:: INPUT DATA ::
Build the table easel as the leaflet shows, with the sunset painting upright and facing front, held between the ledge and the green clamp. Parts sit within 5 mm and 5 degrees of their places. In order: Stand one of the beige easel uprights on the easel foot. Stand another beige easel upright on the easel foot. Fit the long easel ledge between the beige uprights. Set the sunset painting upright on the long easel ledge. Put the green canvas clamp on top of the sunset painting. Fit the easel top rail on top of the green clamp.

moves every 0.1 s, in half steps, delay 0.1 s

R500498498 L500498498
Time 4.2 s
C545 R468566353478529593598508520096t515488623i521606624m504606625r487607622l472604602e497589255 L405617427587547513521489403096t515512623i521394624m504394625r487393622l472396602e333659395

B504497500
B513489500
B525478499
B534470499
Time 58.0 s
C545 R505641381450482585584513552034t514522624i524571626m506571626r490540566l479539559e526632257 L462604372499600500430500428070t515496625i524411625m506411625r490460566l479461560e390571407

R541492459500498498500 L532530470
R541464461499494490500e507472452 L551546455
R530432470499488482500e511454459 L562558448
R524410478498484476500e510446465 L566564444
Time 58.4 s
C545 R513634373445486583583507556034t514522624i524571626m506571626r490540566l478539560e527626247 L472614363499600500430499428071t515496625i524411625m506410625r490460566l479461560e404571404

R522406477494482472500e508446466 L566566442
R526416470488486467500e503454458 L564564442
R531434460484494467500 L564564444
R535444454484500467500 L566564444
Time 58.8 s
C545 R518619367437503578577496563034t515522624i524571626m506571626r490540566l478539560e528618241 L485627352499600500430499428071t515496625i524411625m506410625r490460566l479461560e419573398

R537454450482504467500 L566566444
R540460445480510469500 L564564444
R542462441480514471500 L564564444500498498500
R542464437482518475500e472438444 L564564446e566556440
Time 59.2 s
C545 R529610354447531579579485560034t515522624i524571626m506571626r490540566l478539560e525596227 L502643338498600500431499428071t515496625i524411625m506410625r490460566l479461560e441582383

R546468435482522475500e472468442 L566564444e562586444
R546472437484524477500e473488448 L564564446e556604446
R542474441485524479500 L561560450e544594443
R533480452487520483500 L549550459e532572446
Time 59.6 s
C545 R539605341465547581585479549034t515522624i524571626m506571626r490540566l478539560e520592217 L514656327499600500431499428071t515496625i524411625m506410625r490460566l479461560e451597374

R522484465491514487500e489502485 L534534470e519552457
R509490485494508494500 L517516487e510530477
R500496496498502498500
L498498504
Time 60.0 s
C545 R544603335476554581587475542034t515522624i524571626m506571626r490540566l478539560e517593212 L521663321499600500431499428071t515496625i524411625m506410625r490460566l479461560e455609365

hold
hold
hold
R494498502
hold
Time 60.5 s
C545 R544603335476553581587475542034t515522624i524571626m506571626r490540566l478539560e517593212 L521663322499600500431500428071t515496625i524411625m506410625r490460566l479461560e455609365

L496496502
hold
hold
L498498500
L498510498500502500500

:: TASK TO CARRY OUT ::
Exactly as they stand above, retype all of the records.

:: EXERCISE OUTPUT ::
Build the table easel as the leaflet shows, with the sunset painting upright and facing front, held between the ledge and the green clamp. Parts sit within 5 mm and 5 degrees of their places. In order: Stand one of the beige easel uprights on the easel foot. Stand another beige easel upright on the easel foot. Fit the long easel ledge between the beige uprights. Set the sunset painting upright on the long easel ledge. Put the green canvas clamp on top of the sunset painting. Fit the easel top rail on top of the green clamp.

moves every 0.1 s, in half steps, delay 0.1 s

R500498498 L500498498
Time 4.2 s
C545 R468566353478529593598508520096t515488623i521606624m504606625r487607622l472604602e497589255 L405617427587547513521489403096t515512623i521394624m504394625r487393622l472396602e333659395

B504497500
B513489500
B525478499
B534470499
Time 58.0 s
C545 R505641381450482585584513552034t514522624i524571626m506571626r490540566l479539559e526632257 L462604372499600500430500428070t515496625i524411625m506411625r490460566l479461560e390571407

R541492459500498498500 L532530470
R541464461499494490500e507472452 L551546455
R530432470499488482500e511454459 L562558448
R524410478498484476500e510446465 L566564444
Time 58.4 s
C545 R513634373445486583583507556034t514522624i524571626m506571626r490540566l478539560e527626247 L472614363499600500430499428071t515496625i524411625m506410625r490460566l479461560e404571404

R522406477494482472500e508446466 L566566442
R526416470488486467500e503454458 L564564442
R531434460484494467500 L564564444
R535444454484500467500 L566564444
Time 58.8 s
C545 R518619367437503578577496563034t515522624i524571626m506571626r490540566l478539560e528618241 L485627352499600500430499428071t515496625i524411625m506410625r490460566l479461560e419573398

R537454450482504467500 L566566444
R540460445480510469500 L564564444
R542462441480514471500 L564564444500498498500
R542464437482518475500e472438444 L564564446e566556440
Time 59.2 s
C545 R529610354447531579579485560034t515522624i524571626m506571626r490540566l478539560e525596227 L502643338498600500431499428071t515496625i524411625m506410625r490460566l479461560e441582383

R546468435482522475500e472468442 L566564444e562586444
R546472437484524477500e473488448 L564564446e556604446
R542474441485524479500 L561560450e544594443
R533480452487520483500 L549550459e532572446
Time 59.6 s
C545 R539605341465547581585479549034t515522624i524571626m506571626r490540566l478539560e520592217 L514656327499600500431499428071t515496625i524411625m506410625r490460566l479461560e451597374

R522484465491514487500e489502485 L534534470e519552457
R509490485494508494500 L517516487e510530477
R500496496498502498500
L498498504
Time 60.0 s
C545 R544603335476554581587475542034t515522624i524571626m506571626r490540566l478539560e517593212 L521663321499600500431499428071t515496625i524411625m506410625r490460566l479461560e455609365

hold
hold
hold
R494498502
hold
Time 60.5 s
C545 R544603335476553581587475542034t515522624i524571626m506571626r490540566l478539560e517593212 L521663322499600500431500428071t515496625i524411625m506410625r490460566l479461560e455609365

L496496502
hold
hold
L498498500
L498510498500502500500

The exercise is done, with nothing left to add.